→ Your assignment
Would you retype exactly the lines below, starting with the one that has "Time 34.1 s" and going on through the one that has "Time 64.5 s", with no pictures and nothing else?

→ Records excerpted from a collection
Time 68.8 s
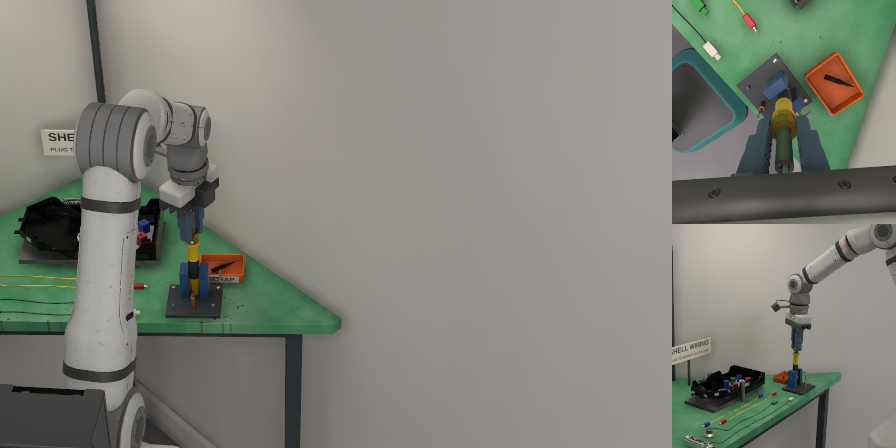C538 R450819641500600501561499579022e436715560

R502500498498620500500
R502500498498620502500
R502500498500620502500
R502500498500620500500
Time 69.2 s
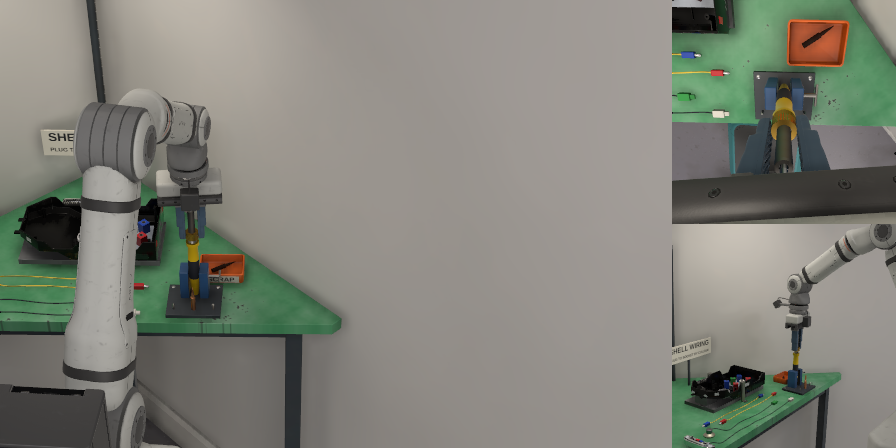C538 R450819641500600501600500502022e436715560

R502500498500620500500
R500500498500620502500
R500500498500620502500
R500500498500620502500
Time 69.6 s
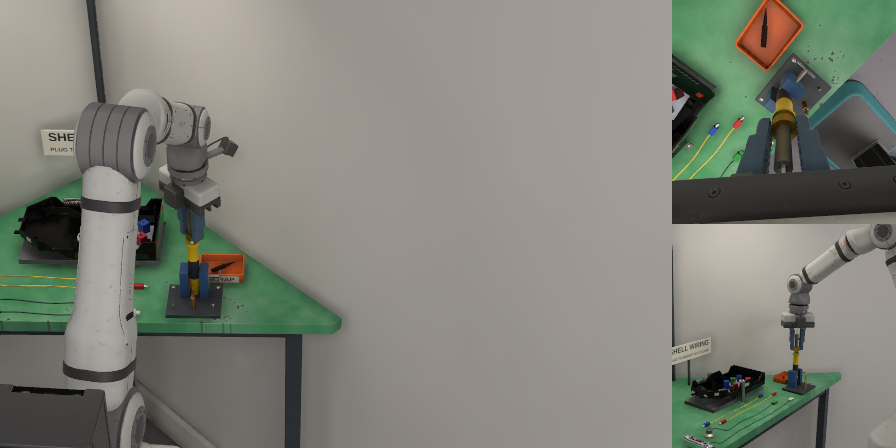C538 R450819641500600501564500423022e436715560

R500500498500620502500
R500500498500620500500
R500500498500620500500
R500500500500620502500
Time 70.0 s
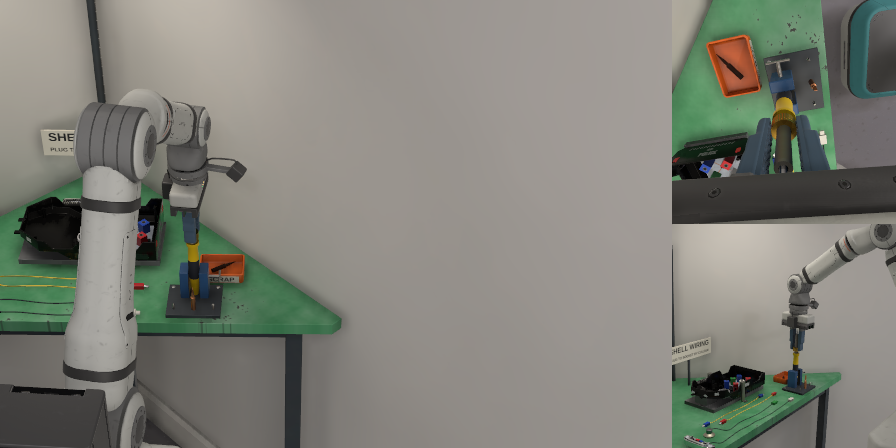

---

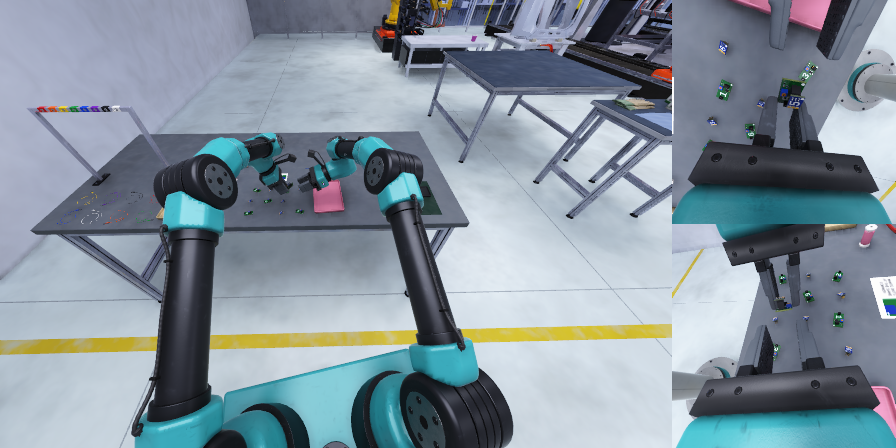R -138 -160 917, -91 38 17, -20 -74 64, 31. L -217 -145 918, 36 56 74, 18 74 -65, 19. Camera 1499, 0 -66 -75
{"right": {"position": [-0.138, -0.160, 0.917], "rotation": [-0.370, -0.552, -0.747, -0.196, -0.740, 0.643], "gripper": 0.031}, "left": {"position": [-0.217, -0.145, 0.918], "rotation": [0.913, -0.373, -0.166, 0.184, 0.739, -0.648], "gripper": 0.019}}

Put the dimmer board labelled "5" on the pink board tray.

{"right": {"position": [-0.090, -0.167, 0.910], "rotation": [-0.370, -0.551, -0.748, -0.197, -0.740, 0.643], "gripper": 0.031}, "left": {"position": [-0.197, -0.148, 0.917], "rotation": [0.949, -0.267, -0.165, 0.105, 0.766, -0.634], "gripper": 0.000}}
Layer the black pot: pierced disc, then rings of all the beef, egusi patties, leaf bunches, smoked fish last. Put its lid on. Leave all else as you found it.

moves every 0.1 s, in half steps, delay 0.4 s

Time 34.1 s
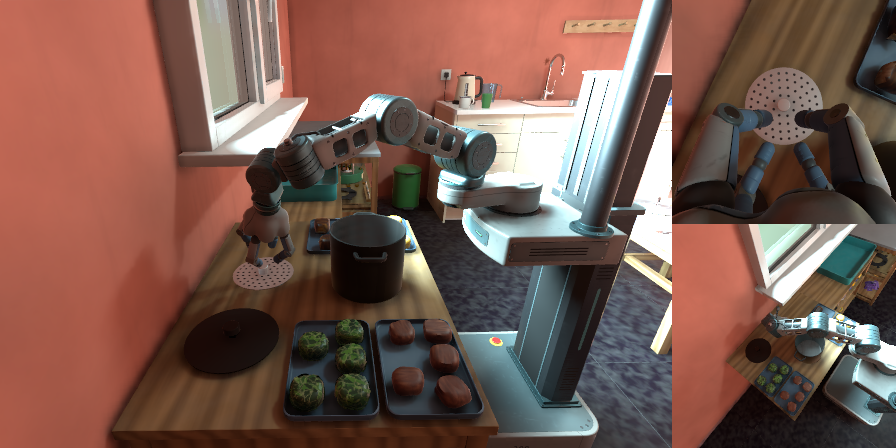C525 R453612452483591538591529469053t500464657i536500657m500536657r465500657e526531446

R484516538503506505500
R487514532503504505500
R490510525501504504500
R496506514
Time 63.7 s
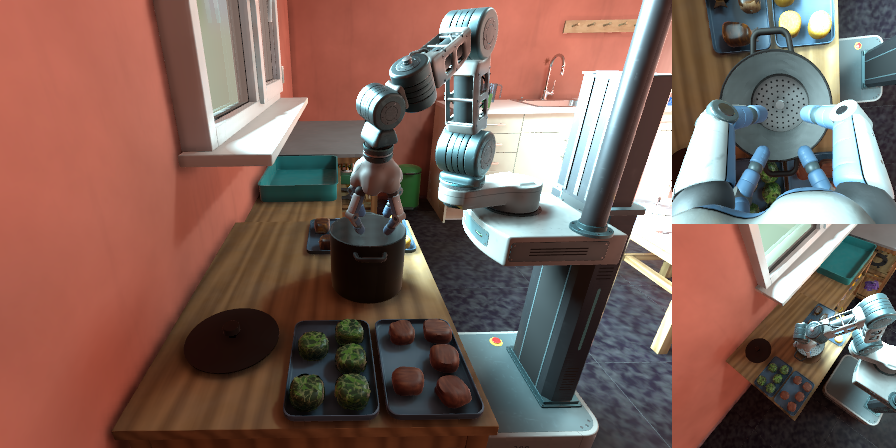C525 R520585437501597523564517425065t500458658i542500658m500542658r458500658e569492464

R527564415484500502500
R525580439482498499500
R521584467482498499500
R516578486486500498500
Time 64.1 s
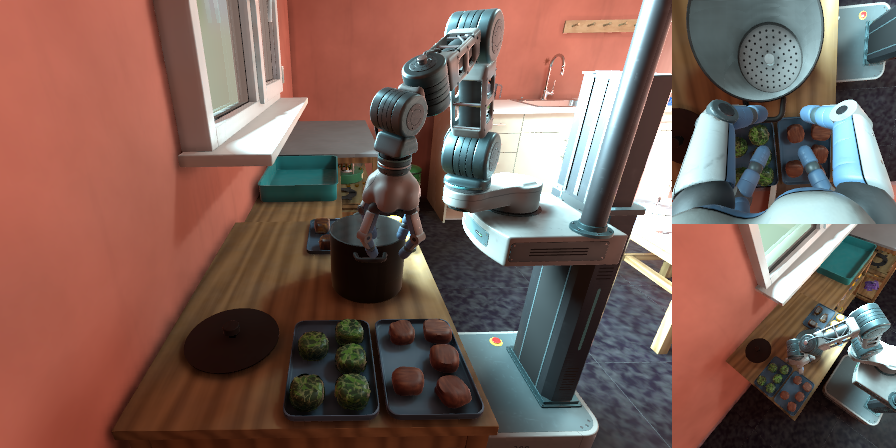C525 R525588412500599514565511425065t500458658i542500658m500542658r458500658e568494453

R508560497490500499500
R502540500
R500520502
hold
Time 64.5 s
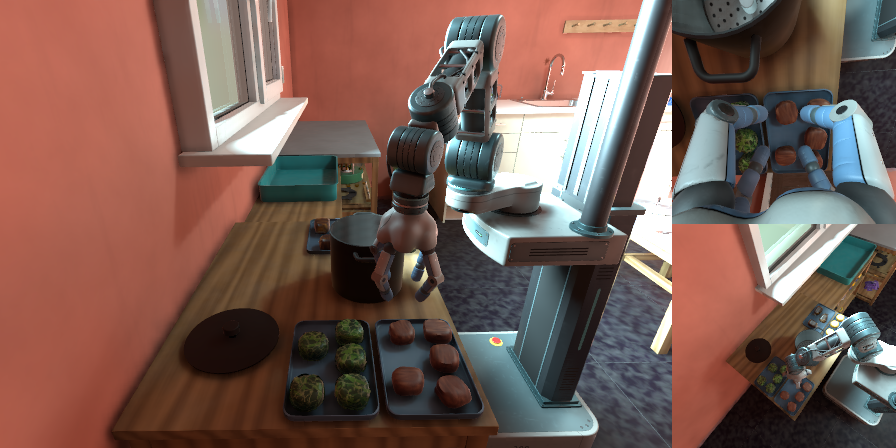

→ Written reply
Time 34.1 s
C525 R453612452483591538591529469053t500464657i536500657m500536657r465500657e526531446

R484516538503506505500
R487514532503504505500
R490510525501504504500
R496506514
Time 63.7 s
C525 R520585437501597523564517425065t500458658i542500658m500542658r458500658e569492464

R527564415484500502500
R525580439482498499500
R521584467482498499500
R516578486486500498500
Time 64.1 s
C525 R525588412500599514565511425065t500458658i542500658m500542658r458500658e568494453

R508560497490500499500
R502540500
R500520502
hold
Time 64.5 s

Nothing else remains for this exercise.